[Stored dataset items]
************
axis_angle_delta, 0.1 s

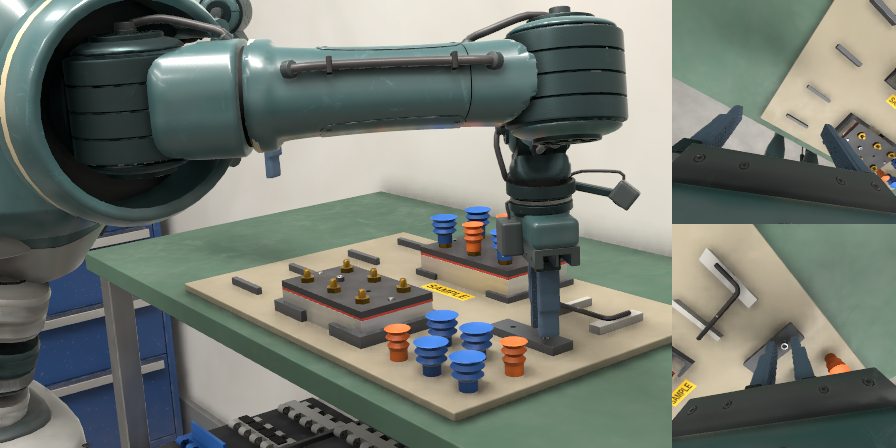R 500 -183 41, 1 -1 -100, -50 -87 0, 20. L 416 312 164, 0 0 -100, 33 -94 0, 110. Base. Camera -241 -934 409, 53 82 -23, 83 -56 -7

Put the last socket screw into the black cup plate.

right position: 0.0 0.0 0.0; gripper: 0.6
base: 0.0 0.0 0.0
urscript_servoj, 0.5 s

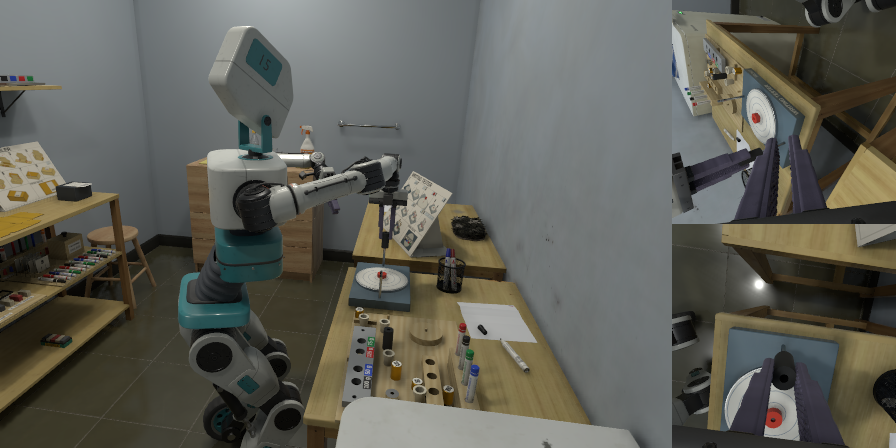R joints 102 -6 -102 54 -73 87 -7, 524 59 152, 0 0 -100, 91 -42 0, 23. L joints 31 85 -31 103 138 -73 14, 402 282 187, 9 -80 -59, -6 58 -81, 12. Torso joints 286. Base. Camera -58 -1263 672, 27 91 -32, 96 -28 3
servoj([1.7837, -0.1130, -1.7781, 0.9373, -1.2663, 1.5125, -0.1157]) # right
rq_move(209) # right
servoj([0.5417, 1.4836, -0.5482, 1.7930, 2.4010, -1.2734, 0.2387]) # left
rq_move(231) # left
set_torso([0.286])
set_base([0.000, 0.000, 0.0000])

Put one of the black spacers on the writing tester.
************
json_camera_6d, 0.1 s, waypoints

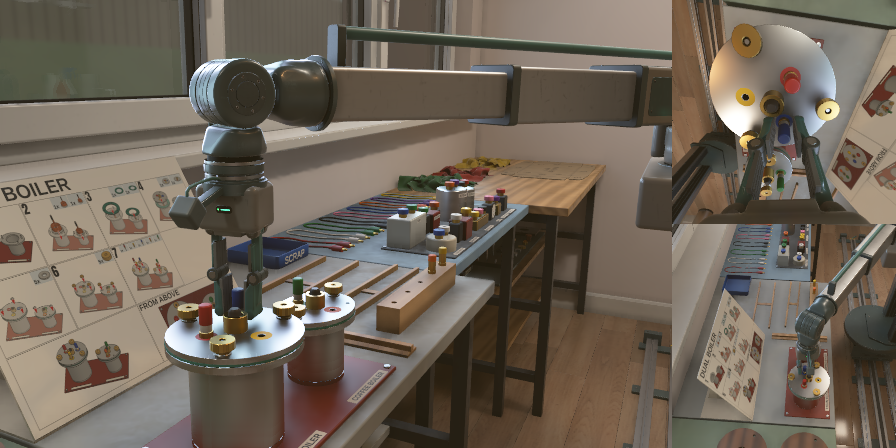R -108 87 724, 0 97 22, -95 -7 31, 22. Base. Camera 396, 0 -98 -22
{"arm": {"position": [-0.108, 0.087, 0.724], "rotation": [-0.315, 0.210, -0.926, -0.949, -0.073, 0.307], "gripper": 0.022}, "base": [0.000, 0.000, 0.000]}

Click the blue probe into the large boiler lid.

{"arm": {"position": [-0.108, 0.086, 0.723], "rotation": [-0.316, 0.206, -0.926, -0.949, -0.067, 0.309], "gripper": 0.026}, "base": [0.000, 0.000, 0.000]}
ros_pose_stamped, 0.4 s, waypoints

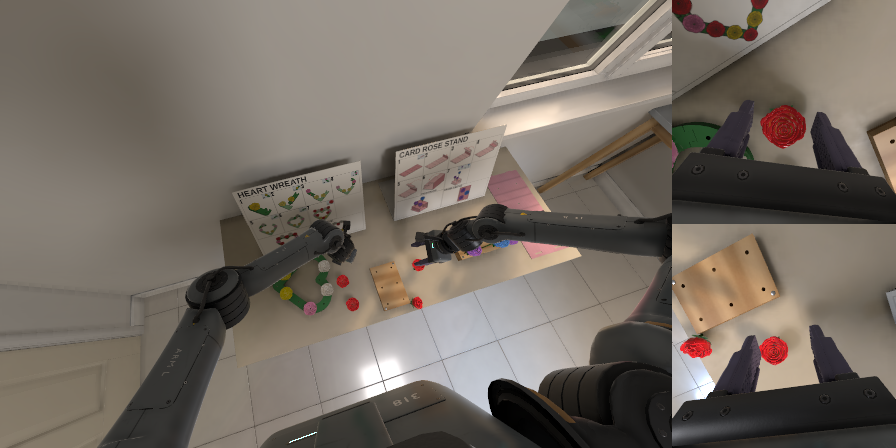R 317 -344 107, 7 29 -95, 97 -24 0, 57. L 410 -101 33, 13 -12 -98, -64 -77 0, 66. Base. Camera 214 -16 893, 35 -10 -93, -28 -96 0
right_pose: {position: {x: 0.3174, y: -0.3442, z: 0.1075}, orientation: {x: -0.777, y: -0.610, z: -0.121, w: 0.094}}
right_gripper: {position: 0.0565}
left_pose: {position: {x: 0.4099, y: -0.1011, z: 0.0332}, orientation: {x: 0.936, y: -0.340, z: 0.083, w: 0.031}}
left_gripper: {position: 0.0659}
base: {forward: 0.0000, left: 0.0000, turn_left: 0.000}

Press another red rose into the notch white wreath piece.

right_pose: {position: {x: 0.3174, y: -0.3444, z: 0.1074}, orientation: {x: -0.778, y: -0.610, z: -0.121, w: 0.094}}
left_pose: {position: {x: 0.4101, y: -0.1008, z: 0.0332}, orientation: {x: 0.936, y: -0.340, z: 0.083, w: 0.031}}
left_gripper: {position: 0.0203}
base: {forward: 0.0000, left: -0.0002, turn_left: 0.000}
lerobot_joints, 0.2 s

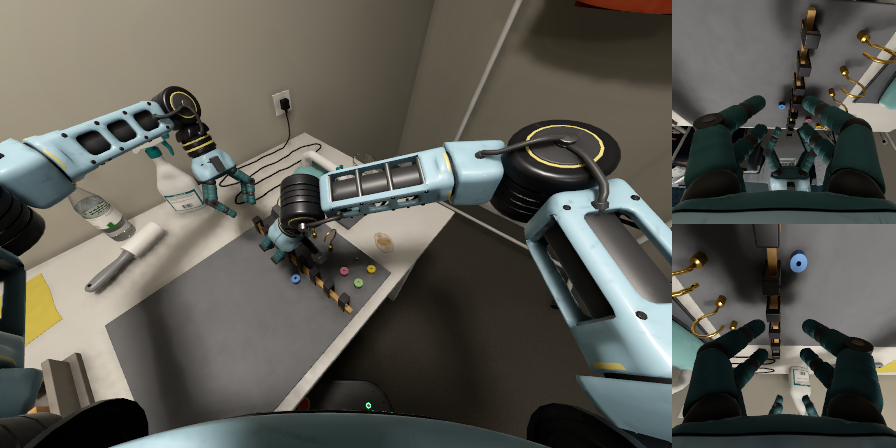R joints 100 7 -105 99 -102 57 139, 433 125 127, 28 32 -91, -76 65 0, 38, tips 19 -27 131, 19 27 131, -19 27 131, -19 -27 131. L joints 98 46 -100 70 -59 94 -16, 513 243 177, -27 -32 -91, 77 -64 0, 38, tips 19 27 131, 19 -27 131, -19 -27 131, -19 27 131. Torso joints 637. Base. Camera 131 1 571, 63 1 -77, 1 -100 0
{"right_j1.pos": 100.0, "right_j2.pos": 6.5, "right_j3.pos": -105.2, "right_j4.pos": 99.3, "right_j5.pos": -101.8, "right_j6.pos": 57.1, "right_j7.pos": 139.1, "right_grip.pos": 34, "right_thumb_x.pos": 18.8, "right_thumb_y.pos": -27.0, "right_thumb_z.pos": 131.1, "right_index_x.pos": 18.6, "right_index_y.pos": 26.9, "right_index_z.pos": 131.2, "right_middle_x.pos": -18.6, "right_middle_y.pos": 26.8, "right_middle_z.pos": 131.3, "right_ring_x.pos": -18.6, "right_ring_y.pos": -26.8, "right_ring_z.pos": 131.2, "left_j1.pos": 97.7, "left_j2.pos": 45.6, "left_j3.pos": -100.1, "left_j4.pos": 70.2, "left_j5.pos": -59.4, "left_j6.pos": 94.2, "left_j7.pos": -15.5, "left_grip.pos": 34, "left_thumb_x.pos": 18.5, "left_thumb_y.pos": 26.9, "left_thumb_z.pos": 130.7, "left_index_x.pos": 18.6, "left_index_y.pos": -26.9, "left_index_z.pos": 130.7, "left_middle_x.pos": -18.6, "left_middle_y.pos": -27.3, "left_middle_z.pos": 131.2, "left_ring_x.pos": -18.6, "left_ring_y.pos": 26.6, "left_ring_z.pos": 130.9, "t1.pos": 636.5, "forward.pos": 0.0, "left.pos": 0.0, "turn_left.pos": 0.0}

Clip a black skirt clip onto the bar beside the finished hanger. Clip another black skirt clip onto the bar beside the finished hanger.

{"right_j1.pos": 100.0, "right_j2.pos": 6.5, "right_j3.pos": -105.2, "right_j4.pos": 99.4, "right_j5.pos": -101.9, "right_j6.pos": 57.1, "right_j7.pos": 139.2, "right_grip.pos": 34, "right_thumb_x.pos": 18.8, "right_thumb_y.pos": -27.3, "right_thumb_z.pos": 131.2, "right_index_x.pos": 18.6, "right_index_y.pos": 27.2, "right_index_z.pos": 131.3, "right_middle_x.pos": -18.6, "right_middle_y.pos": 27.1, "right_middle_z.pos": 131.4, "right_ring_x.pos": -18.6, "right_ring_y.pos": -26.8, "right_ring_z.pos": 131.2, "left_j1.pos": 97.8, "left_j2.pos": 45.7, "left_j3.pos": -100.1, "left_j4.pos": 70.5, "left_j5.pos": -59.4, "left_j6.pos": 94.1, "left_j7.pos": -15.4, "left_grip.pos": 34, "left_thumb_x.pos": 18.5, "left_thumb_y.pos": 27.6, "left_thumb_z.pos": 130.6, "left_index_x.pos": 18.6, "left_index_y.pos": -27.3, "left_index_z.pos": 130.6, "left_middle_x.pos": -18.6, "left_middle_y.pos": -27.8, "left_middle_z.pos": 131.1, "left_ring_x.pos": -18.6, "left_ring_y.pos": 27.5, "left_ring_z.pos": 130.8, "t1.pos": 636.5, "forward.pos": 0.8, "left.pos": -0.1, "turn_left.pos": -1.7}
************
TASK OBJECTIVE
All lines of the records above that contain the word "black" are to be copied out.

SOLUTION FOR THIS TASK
Put the last socket screw into the black cup plate.
Put one of the black spacers on the writing tester.
Clip a black skirt clip onto the bar beside the finished hanger. Clip another black skirt clip onto the bar beside the finished hanger.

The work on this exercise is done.